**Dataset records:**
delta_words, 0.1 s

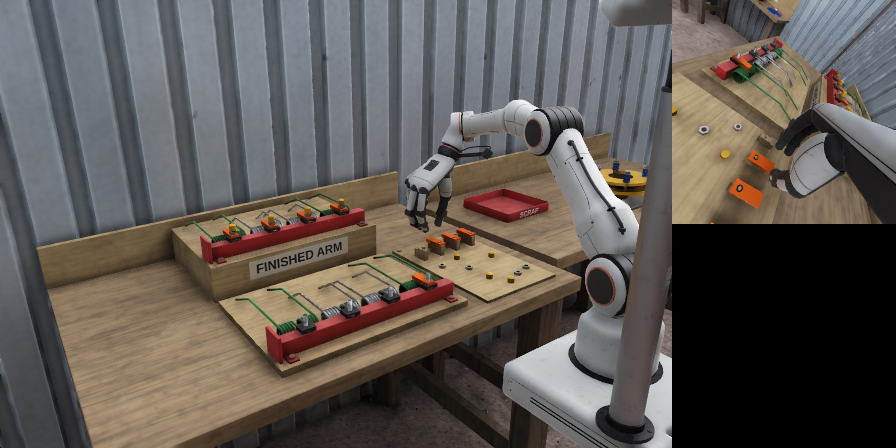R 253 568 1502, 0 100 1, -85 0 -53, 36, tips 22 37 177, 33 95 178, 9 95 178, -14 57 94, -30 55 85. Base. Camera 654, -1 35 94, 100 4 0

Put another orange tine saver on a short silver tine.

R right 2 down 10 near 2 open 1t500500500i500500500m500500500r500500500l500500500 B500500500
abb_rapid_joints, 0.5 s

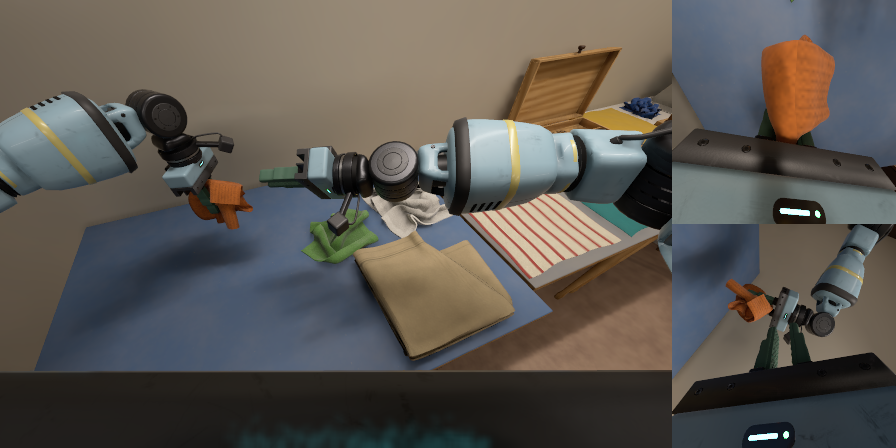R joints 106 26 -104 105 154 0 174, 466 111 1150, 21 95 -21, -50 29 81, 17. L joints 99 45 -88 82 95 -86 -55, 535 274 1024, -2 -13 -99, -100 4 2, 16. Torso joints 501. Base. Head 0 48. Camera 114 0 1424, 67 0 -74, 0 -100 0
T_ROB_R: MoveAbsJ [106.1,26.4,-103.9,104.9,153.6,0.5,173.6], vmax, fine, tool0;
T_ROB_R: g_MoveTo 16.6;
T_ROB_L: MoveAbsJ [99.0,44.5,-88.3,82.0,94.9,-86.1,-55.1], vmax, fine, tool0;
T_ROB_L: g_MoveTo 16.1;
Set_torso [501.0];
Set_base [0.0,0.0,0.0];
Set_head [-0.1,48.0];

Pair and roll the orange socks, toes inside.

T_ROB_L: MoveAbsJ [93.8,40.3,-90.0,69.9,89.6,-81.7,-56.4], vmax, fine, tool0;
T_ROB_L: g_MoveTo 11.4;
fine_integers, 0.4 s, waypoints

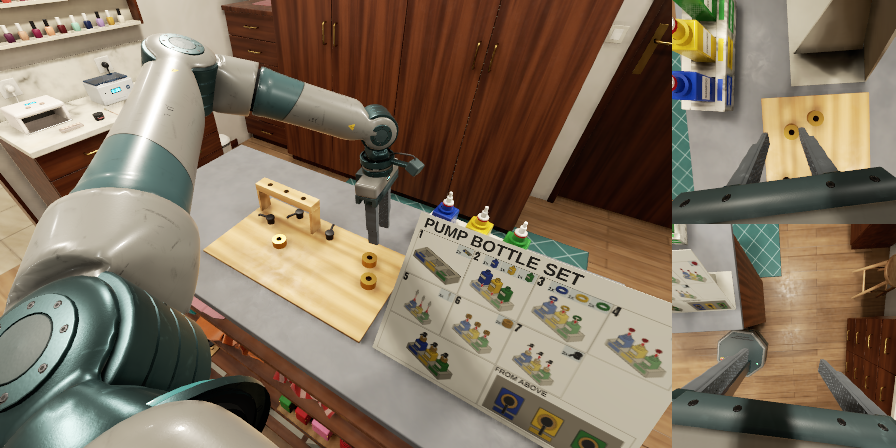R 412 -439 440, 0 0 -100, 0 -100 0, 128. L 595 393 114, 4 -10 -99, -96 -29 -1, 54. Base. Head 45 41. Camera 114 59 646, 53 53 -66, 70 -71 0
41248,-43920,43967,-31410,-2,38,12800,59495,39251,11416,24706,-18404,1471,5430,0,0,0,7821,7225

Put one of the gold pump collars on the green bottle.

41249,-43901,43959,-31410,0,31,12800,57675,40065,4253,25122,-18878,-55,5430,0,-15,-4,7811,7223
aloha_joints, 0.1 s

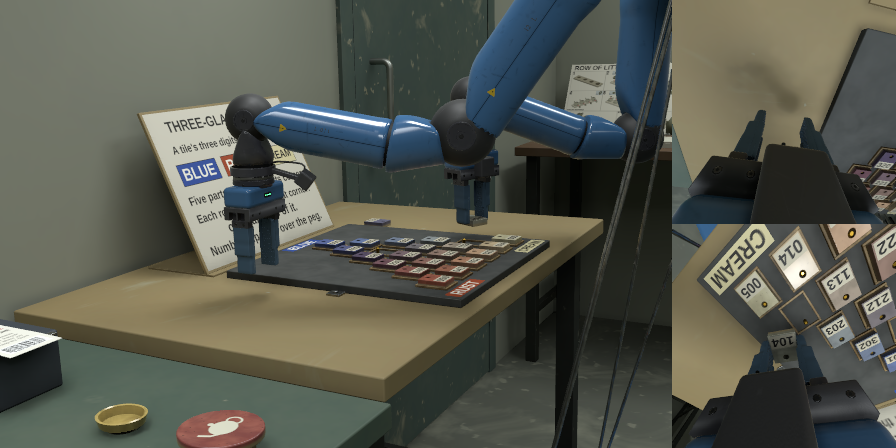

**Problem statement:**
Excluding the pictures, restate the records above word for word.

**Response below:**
delta_words, 0.1 s

R 253 568 1502, 0 100 1, -85 0 -53, 36, tips 22 37 177, 33 95 178, 9 95 178, -14 57 94, -30 55 85. Base. Camera 654, -1 35 94, 100 4 0

Put another orange tine saver on a short silver tine.

R right 2 down 10 near 2 open 1t500500500i500500500m500500500r500500500l500500500 B500500500
abb_rapid_joints, 0.5 s

R joints 106 26 -104 105 154 0 174, 466 111 1150, 21 95 -21, -50 29 81, 17. L joints 99 45 -88 82 95 -86 -55, 535 274 1024, -2 -13 -99, -100 4 2, 16. Torso joints 501. Base. Head 0 48. Camera 114 0 1424, 67 0 -74, 0 -100 0
T_ROB_R: MoveAbsJ [106.1,26.4,-103.9,104.9,153.6,0.5,173.6], vmax, fine, tool0;
T_ROB_R: g_MoveTo 16.6;
T_ROB_L: MoveAbsJ [99.0,44.5,-88.3,82.0,94.9,-86.1,-55.1], vmax, fine, tool0;
T_ROB_L: g_MoveTo 16.1;
Set_torso [501.0];
Set_base [0.0,0.0,0.0];
Set_head [-0.1,48.0];

Pair and roll the orange socks, toes inside.

T_ROB_L: MoveAbsJ [93.8,40.3,-90.0,69.9,89.6,-81.7,-56.4], vmax, fine, tool0;
T_ROB_L: g_MoveTo 11.4;
fine_integers, 0.4 s, waypoints

R 412 -439 440, 0 0 -100, 0 -100 0, 128. L 595 393 114, 4 -10 -99, -96 -29 -1, 54. Base. Head 45 41. Camera 114 59 646, 53 53 -66, 70 -71 0
41248,-43920,43967,-31410,-2,38,12800,59495,39251,11416,24706,-18404,1471,5430,0,0,0,7821,7225

Put one of the gold pump collars on the green bottle.

41249,-43901,43959,-31410,0,31,12800,57675,40065,4253,25122,-18878,-55,5430,0,-15,-4,7811,7223
aloha_joints, 0.1 s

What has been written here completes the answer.